Find the cardinality of $$ S = \{X \in \mathcal P(\mathbb N)\mid 2\in X \land 4 \notin X \}$$
I am not entirely sure how to solve this. I tried to use the Cantor - Bernstein theorem. To do this effectively, I need to have an upper and a lower bound of my set. I thought it might be easier to think about the power set in terms of the characteristic function of the set of natural numbers. Therefore, $S$ will be bounded from above by $\{0,1 \}^{\mathbb N}$ and from below by $\{0,1 \} \times \{0,1 \} \times \{ 1\} \times \{0,1\} \times \{ 0\} \times \{ 0,1\}^\mathbb N$ Therefore - the cardinality of this set is continuum.
I am pretty sure that my way of solving this problem is not natural - well, I don't even know if it's correct. Could you suggest an easier - elementary - method to solve this?

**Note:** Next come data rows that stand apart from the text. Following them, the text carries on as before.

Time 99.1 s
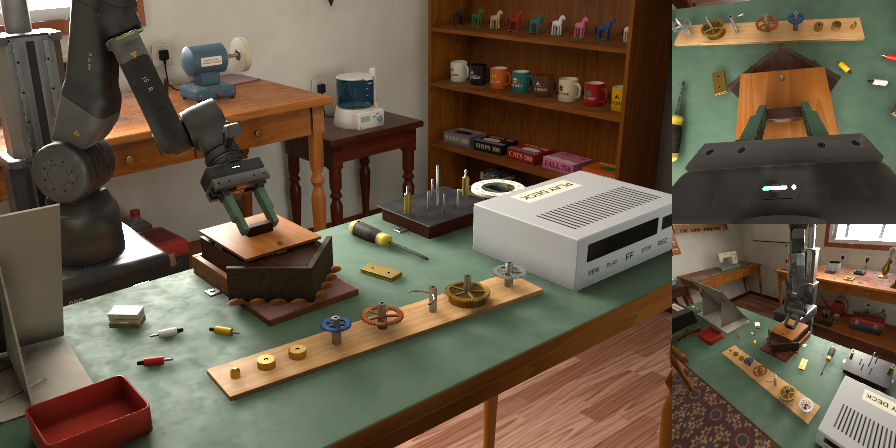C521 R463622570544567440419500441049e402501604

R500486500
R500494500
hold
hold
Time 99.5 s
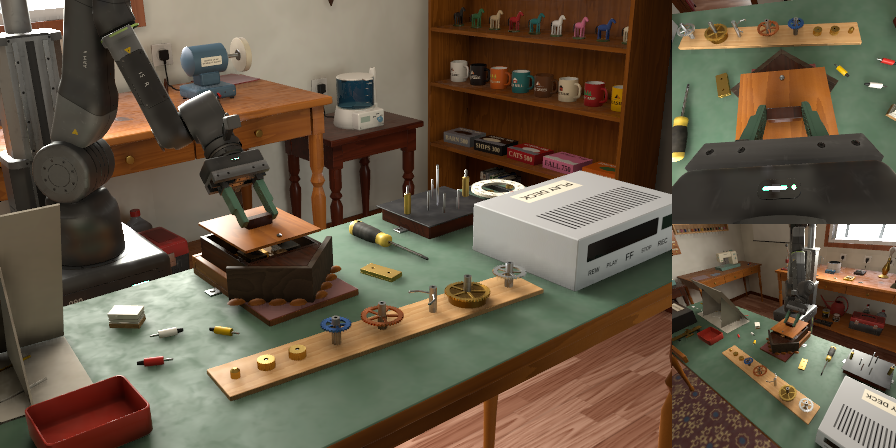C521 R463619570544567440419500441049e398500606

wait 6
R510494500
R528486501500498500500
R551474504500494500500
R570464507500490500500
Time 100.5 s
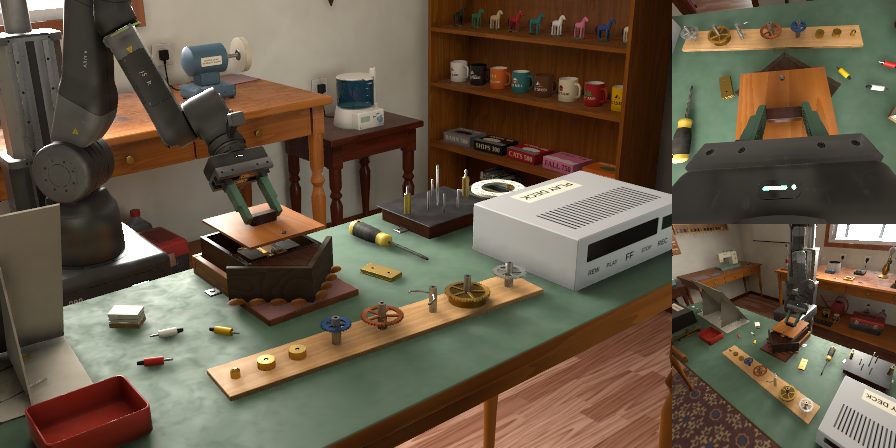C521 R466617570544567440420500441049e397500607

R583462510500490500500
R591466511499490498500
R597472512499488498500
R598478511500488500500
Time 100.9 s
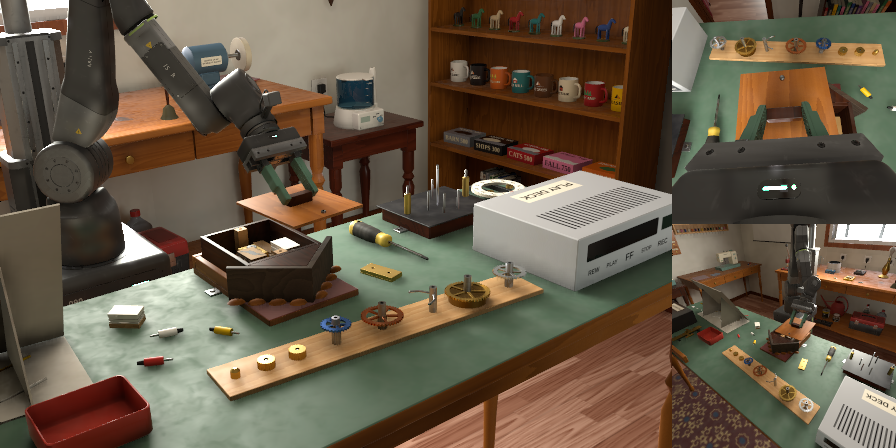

As $S \subseteq \mathcal P(\mathbb N)$ you have $\vert S \vert \le \vert \mathcal P(\mathbb N) \vert$.
Also
$$\begin{array}{l|rcl} f : & \mathcal P(\mathbb N \setminus \{1,2,3,4\}) & \longrightarrow & S \\ & X & \longmapsto & X \cup \{2\} \end{array}$$
is an injection and $\vert \mathcal P(\mathbb N \setminus \{1,2,3,4\}) \vert = \vert \mathcal P(\mathbb N) \vert$ . Hence $\vert \mathcal P(\mathbb N) \vert \le \vert S\vert$.
By Cantor-Bernstein theorem $\vert \mathcal P(\mathbb N) \vert = \vert S\vert$.